A failure modes and effects analysis (FMEA) is an inductive failure analysis used in product development, systems engineering / Reliability Engineering and operations management for analysis of potential failure modes within a system for classification by the severity and likelihood of the failures. A successful FMEA activity helps a team to identify potential failure modes based on past experience with similar products or processes or based on common sense logic, enabling the team to design those failures out of the system with the minimum of effort and resource expenditure, thereby reducing development time and costs. Because it forces a review of functions and functional requirements, it also serves as a form of design review to erase weakness (related to failure) out of the design. It is widely used in development and manufacturing industries in various phases of the product life cycle and is now increasingly finding use in the service industry. Failure modes are any errors or defects in a process, design, or item, especially those that affect the intended function of the product and or process, and can be potential or actual. Effects analysis refers to studying the consequences of those failures on different system levels.

Basic terms[1]

FMEA cycle.
Failure
The loss of an intended function of a device under stated conditions.
Failure mode
The manner or way by which a failure is observed in terms of failure of the part function under investigation; it may generally describe the way the failure occurs. It shall at least clearly describe a (end) failure state of the item/function under consideration as result of the failure mechanims (cause of the failure mode). For example; a fractured axle or a open electrical contact can be a failure mode.
Failure Cause and/or Mechanism
Defects in requirements, design, process, quality control, handling or part application, which are the underlying cause or sequence of causes that initiate a process (mechanism) that leads to a failure mode over a certain time. A failure mode may have more causes. For example; fatigue or corrosion of a beam or contact is a failure mechanism and not a failure mode. The related failure mode (state) under analysis could be a "full fracture of structural beam" or for example "a open electrical contact". The initial Cause might have been "Improper application of corrosion protection layer (paint)" and /or "(abnormal) vibration input from another failed system".
Failure effect
Immediate consequences of a failure on operation, function or functionality, or status of some item
Indenture levels
An identifier for item complexity. Complexity increases as levels are closer to one.
Local effect
The failure effect as it applies to the item under analysis.
Next higher level effect
The failure effect as it applies at the next higher indenture level.
End effect
The failure effect at the highest indenture level or total system.
Severity
The consequences of a failure mode. Severity considers the worst potential consequence of a failure, determined by the degree of injury, property damage, system damage and/or time lost to repair the failure.

History

Procedures for conducting FMECA were described in US Armed Forces Military Procedures document MIL-P-1629[2] (1949; revised in 1980 as MIL-STD-1629A).[3] By the early 1960s, contractors for the U.S. National Aeronautics and Space Administration (NASA) were using variations of FMECA or FMEA under a variety of names.[4][5] NASA programs using FMEA variants included Apollo, Viking, Voyager, Magellan, Galileo, and Skylab.[6][7][8] The civil aviation industry was an early adopter of FMEA, with the Society for Automotive Engineers publishing ARP926 in 1967.[9]

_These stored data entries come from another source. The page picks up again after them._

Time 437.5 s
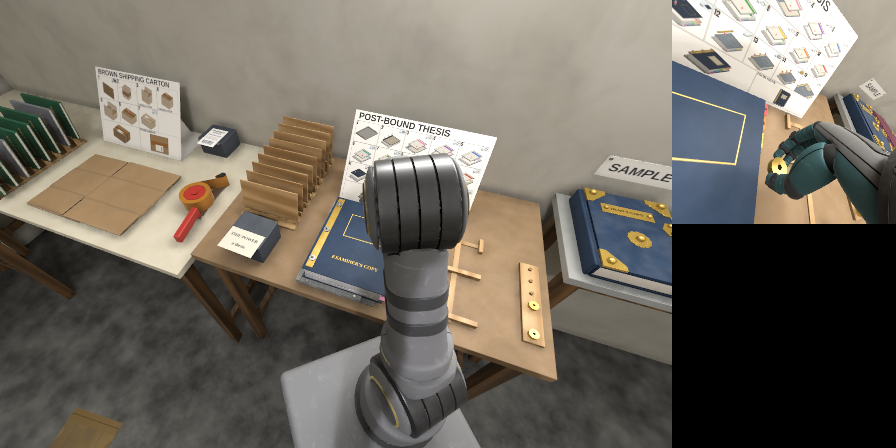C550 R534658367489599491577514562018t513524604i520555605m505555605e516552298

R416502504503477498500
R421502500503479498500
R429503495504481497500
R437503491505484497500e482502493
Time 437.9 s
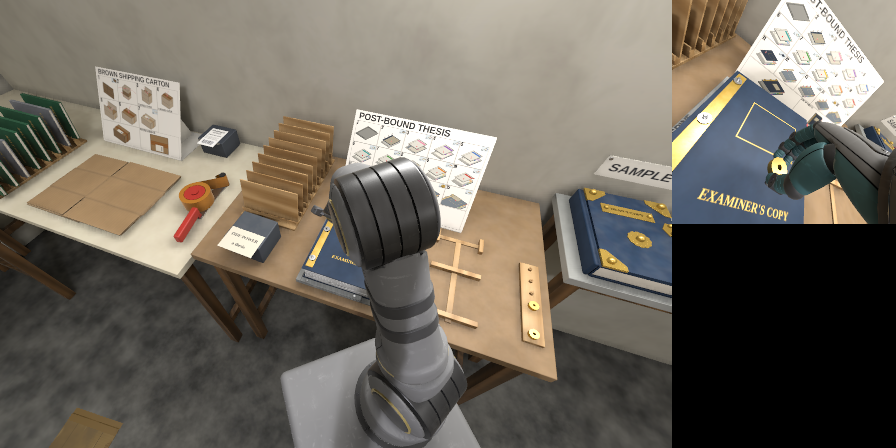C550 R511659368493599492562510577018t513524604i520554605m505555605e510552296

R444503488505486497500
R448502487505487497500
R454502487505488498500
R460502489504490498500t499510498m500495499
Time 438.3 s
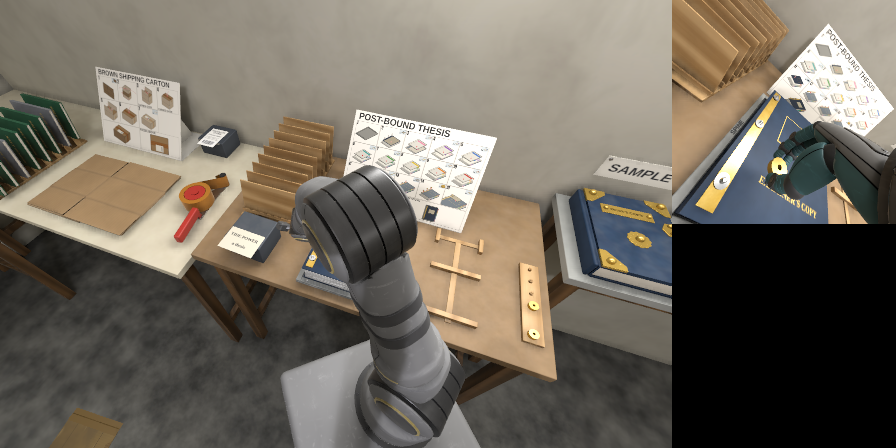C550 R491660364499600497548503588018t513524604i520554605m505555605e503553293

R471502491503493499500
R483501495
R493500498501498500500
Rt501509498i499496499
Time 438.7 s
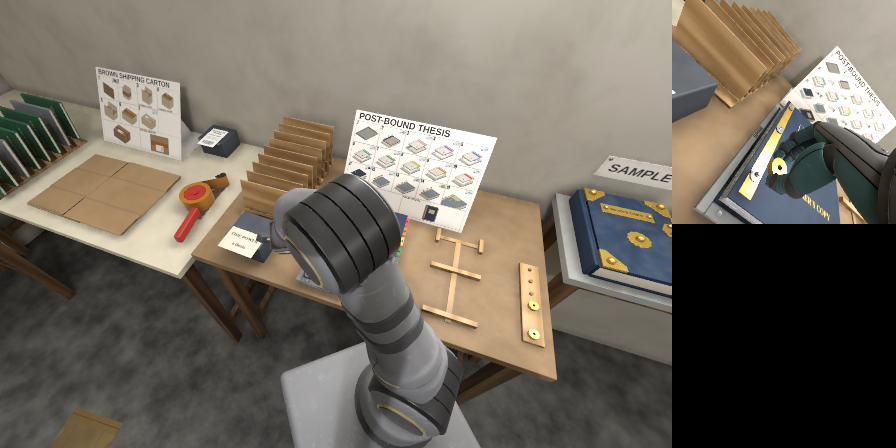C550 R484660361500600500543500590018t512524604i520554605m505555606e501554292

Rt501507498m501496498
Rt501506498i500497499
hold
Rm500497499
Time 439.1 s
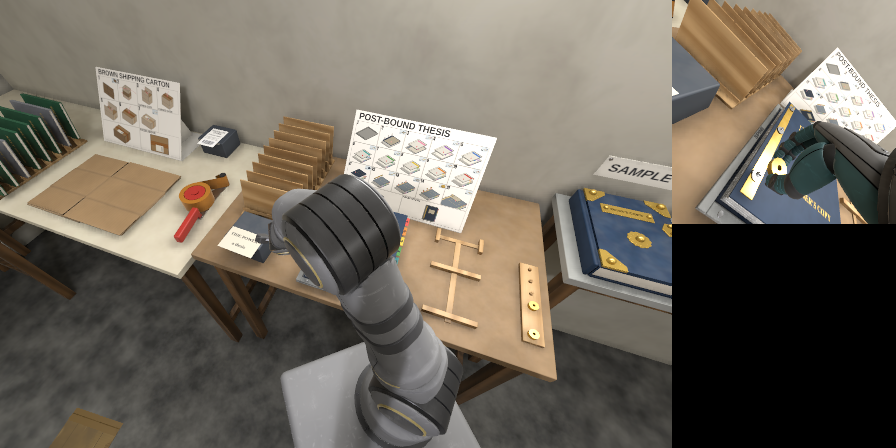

During the 1970s, use of FMEA and related techniques spread to other industries. In 1971 NASA prepared a report for the U.S. Geological Survey recommending the use of FMEA in assessment of offshore petroleum exploration.[10] FMEA as application for HACCP on the Apollo Space Program moved into the food industry in general.[11] In the late 1970s the Ford Motor Company introduced FMEA to the automotive industry for safety and regulatory consideration after the Pinto affair. They applied the same approach to processes (PFMEA) to consider potential process induced failures prior to launching production.

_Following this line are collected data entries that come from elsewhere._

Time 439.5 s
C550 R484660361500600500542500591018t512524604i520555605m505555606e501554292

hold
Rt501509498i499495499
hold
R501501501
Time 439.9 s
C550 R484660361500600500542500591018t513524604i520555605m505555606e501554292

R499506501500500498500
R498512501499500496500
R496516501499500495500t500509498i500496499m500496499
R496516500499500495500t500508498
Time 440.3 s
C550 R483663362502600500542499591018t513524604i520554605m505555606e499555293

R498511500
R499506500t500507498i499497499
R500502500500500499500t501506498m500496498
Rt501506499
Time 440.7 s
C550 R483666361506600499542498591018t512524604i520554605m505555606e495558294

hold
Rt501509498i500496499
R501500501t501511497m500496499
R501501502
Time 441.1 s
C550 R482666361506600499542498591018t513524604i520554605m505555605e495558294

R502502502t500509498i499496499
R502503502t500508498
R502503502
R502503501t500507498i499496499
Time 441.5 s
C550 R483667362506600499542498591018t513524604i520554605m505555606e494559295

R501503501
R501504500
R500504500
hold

Although initially developed by the military, FMEA methodology is now extensively used in a variety of industries including semiconductor processing, food service, plastics, software, and healthcare.[12][13] It is integrated into the Automotive Industry Action Group's (AIAG) Advanced Product Quality Planning (APQP) process to provide risk mitigation, in both product and process development phases. Each potential cause must be considered for its effect on the product or process and, based on the risk, actions are determined and risks revisited after actions are complete. Toyota has taken this one step further with its Design Review Based on Failure Mode (DRBFM) approach. The method is now supported by the American Society for Quality which provides detailed guides on applying the method.[14]

Implementation

In FMEA, failures are prioritized according to how serious their consequences are, how frequently they occur and how easily they can be detected. An FMEA also documents current knowledge and actions about the risks of failures for use in continuous improvement. FMEA is used during the design stage with an aim to avoid future failures (sometimes called DFMEA in that case). Later it is used for process control, before and during ongoing operation of the process. Ideally, FMEA begins during the earliest conceptual stages of design and continues throughout the life of the product or service.

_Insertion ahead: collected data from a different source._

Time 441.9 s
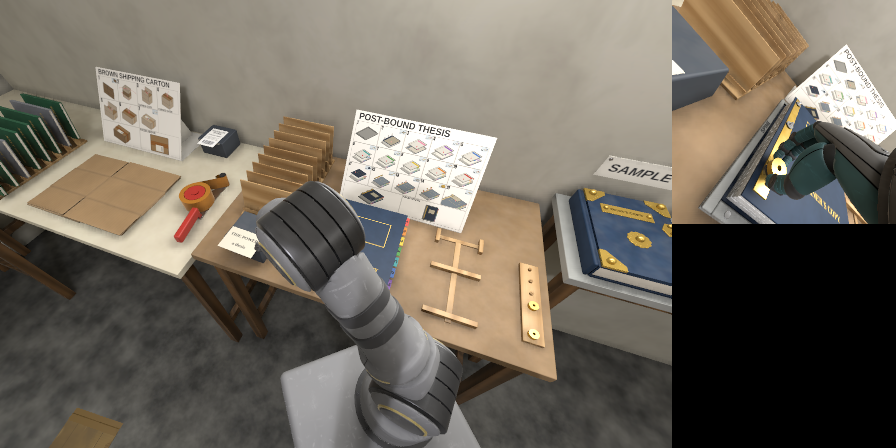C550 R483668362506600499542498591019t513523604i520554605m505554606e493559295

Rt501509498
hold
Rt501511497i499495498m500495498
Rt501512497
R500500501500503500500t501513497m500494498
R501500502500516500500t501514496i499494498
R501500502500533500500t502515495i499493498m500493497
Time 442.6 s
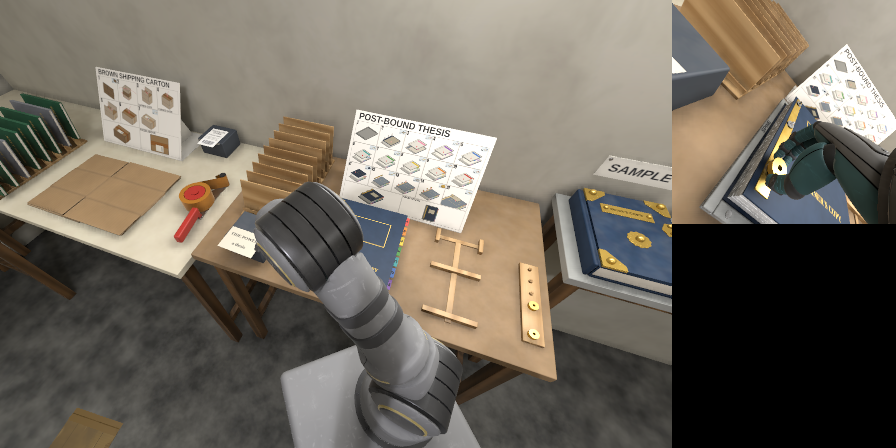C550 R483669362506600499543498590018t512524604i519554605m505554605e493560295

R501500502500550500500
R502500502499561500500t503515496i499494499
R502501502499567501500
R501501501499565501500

The outcomes of an FMEA development are actions to prevent or reduce the severity or likelihood of failures, starting with the highest-priority ones. It may be used to evaluate risk management priorities for mitigating known threat vulnerabilities. FMEA helps select remedial actions that reduce cumulative impacts of life-cycle consequences (risks) from a systems failure (fault).

It is used in many formal quality systems such as QS-9000 or ISO/TS 16949, and AS9100.

Using FMEA when designing

FMEA is intended to provide an analytical approach to reviewing potential failure modes and their associated causes. FMEA is a recognised tool to help to assess which risks have the greatest concern, and therefore which risks to address in order to prevent problems before they arise. The development of these specifications helps to ensure the product will meet the defined requirements and customer needs.

The pre-work

The process for conducting an FMEA is typically developed in three main phases, in which appropriate actions need to be defined. Before starting with an FMEA, several other techniques are frequently employed to ensure that robustness and history are included in the analysis.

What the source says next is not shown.